Еще блаженнее были получасы "оправки". Уборная была маленькая и нас водили в нее четырьмя очередями утром и вечером. Там мы пускали из кранов почти ледяную воду и обмывали до пояса свои потные, распаренные тела, подставляли под кран голову, - и пили, пили, пили... Потом, освеженные возвращались в собачий подвал, давая место другой очереди. Но беда была в том, что собачник за это время не проветривался и мы сразу попадали в прежнюю пыточную атмосферу и температуру. Впрочем, может быть, только благодаря этому никто из нас не заболел воспалением легких после такого ледяного душа на распаренные наши тела.

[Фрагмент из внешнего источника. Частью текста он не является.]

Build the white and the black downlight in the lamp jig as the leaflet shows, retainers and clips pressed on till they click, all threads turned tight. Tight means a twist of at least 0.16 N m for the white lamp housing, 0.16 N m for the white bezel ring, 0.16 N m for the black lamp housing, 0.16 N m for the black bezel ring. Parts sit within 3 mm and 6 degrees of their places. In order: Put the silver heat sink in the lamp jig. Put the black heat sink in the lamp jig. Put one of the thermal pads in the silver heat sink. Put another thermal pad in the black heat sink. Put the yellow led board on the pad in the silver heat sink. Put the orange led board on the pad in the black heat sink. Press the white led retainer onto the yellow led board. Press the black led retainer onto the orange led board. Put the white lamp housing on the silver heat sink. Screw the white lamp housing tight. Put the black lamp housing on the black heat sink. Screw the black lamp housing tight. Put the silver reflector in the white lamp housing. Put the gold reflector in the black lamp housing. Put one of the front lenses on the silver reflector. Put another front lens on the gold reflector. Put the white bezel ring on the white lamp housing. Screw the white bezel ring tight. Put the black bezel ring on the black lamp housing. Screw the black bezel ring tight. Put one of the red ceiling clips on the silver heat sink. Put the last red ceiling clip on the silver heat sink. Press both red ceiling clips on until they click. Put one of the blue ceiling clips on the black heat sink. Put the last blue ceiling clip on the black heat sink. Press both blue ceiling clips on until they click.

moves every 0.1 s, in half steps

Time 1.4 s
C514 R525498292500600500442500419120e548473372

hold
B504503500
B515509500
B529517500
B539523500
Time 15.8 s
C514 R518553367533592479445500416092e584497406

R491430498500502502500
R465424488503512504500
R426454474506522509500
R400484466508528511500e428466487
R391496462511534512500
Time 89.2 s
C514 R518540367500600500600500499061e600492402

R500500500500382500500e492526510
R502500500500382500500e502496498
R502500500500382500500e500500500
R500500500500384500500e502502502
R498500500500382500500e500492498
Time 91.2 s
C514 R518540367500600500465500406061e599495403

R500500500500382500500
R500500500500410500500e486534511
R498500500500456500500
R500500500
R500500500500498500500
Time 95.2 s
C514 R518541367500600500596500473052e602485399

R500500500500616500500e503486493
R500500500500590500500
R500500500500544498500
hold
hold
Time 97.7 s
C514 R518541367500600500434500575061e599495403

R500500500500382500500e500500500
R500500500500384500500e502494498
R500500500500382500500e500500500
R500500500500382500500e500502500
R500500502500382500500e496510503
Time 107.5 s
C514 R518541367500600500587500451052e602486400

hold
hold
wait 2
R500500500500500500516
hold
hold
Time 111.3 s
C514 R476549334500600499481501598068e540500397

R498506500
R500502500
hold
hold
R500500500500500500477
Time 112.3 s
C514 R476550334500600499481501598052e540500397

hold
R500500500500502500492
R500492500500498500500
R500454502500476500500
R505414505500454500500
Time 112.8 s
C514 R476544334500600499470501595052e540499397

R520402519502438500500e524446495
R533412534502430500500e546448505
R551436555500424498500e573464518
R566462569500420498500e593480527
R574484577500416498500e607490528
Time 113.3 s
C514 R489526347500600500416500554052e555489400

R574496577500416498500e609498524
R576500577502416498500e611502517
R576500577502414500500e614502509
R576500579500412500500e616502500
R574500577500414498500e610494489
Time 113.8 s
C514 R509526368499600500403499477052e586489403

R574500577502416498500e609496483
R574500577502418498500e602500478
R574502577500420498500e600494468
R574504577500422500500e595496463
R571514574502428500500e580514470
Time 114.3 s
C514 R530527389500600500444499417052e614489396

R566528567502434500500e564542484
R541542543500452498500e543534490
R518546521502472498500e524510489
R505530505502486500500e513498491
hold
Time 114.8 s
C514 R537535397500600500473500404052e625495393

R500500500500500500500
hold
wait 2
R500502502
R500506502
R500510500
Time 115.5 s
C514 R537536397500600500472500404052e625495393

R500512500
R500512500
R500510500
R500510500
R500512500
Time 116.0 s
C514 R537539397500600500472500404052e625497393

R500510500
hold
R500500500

Ночь - самое жуткое время. Счастливцы, занявшие места около стен, могли спать сидя, опираясь на стену. Остальные спали тоже сидя, но без всякой точки опоры. Дня через два, когда человек пятнадцать ушло, а новых пришло только пять человек и стало возможно хоть повернуться, мы ухитрились устраивать ночлег таким образом: весь собачник образовывал четыре ряда, два крайних сидели у стен и спали сидя, а два средних укладывались на пол и клали головы на ноги сидевших у стен товарищей. Свои же ноги клали друг на друга, то сверху, то снизу, причем "нижние ноги" скоро затекали и каждый стремился занять для них верхнюю позицию. Спали в рубашках, так как экзема начала сильно {332} мучить и стало невыносимо быть спрессованным с голой спиной соседа. Рубашки были хоть выжми - мокрые от пота, а у кого и от крови из свежих рубцов на спине... Полгода тому назад мне казалось, что не может быть ничего кошмарнее ночей в нашей камере No 45 с ее ста сорока обитателями, но тогда я еще не знал, чего стоит хоть одна ночь, проведенная в таком собачнике.